When Mark Breland had offered those words to John Trent that morning four months
ago, it had been with a purely intellectual understanding of their verity. Now he had all the evidence he needed of his own prescience. There were no longer any 'normal' days - something totally unexpected, and yet at the same time completely understandable, seemed to be happening all the time.
'On good days,' he explained to Stepak, 'being President used to be kind of like trying to steer a rickety minibus down an unfamiliar mountain road at high speed while three aunts and a mother-in-law simultaneously try to give you advice about your driving.'
'And now?'
'It's more like learning to surf,' said Breland. 'And surfing isn't something we do a lot of in Pennsylvania.'
But the metaphor was more than the punchline of a joke to Breland. His control was that tenuous - the forces that powerful and turbulent - and he seemed to spend all of his time falling off, climbing back on, or precariously clinging to his balance.

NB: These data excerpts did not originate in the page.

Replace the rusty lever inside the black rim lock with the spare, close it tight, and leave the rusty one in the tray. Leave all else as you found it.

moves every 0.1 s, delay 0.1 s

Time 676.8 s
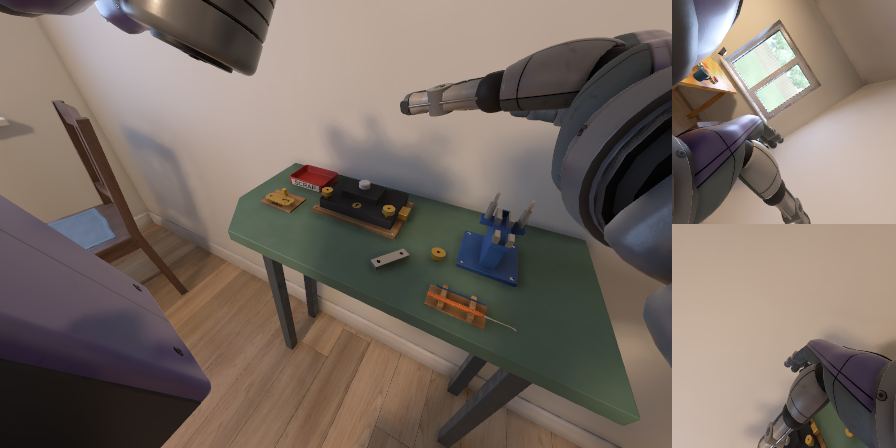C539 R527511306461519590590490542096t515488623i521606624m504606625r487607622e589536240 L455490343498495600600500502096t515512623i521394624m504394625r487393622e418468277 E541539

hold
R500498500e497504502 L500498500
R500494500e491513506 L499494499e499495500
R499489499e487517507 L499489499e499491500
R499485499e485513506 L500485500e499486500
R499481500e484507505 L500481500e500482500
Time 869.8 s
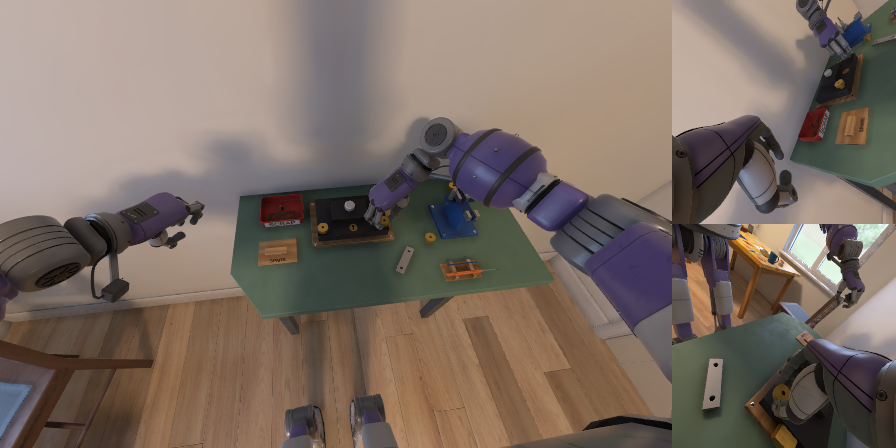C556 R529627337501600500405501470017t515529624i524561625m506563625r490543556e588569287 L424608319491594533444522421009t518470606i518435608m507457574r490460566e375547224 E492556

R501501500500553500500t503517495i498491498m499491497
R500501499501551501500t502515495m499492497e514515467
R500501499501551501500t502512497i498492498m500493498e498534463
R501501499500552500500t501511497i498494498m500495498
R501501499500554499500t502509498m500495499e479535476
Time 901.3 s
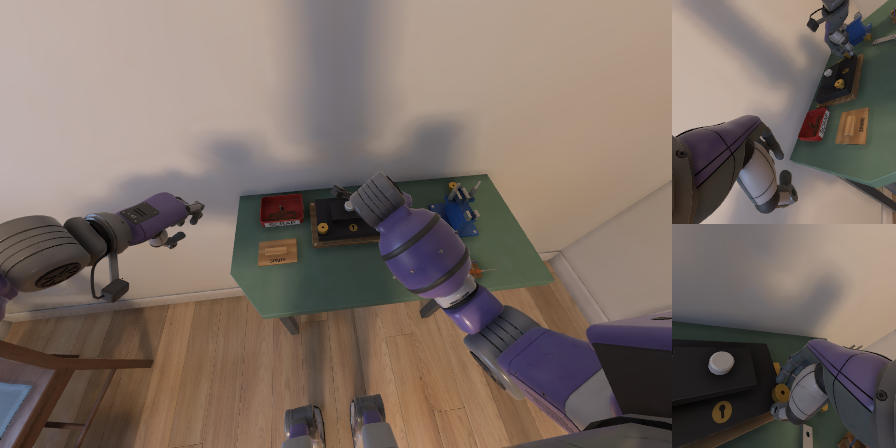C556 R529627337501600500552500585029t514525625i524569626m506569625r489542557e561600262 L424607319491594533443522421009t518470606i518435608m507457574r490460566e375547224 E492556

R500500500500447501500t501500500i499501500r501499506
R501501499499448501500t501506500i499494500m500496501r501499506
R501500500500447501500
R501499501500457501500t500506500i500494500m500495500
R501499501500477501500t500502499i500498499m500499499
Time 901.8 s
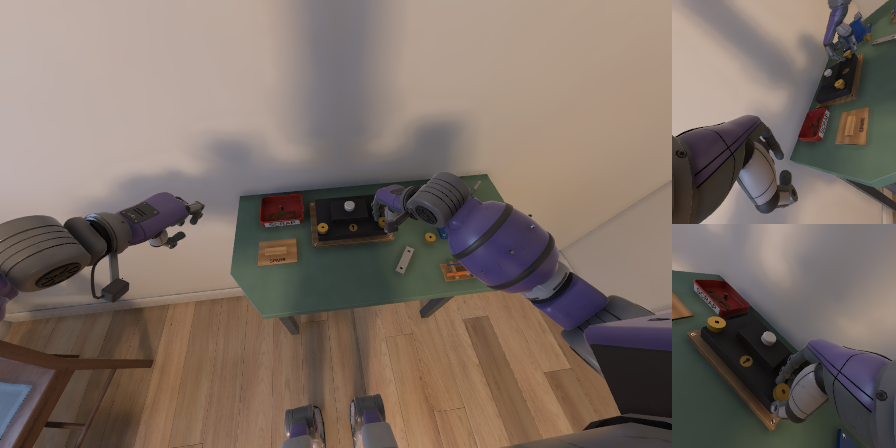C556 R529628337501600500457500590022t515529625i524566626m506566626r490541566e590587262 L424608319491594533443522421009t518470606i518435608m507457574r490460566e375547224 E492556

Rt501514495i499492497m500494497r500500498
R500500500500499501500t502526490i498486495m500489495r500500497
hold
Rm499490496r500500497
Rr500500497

Sometimes events merely sprang to the top of the news queue, complete and remote, suitable only for expressions of wonder or disgust, celebration or regret. Others demanded a place at the top of the President's daily agenda, and occasionally lingered there demanding continuing attention. Breland placed the two assassination attempts - one domestic, one imported - in the former category. The impeachment attempt - by general agreement, a much closer call - belonged to the latter.
Breland had survived all three attacks, but he had other wounds, and they were not healing. Rising expectations had battered his approval rating. An unlikely coalition of civil libertarians and uncivil Libertarians, patrician industrialists and industrious Patri-ots, was sniping at him from both ends of the political spectrum, with a sophisticated mailing campaign and a coordinated protest campaign the principle weapons.
Even with the election more than two years away, a second term seemed a lost cause, and by Nolby's order was simply not spoken of in the President's presence. The staff's focus, as defined by Vice President Toni Franklin, was 'curing the foundation'.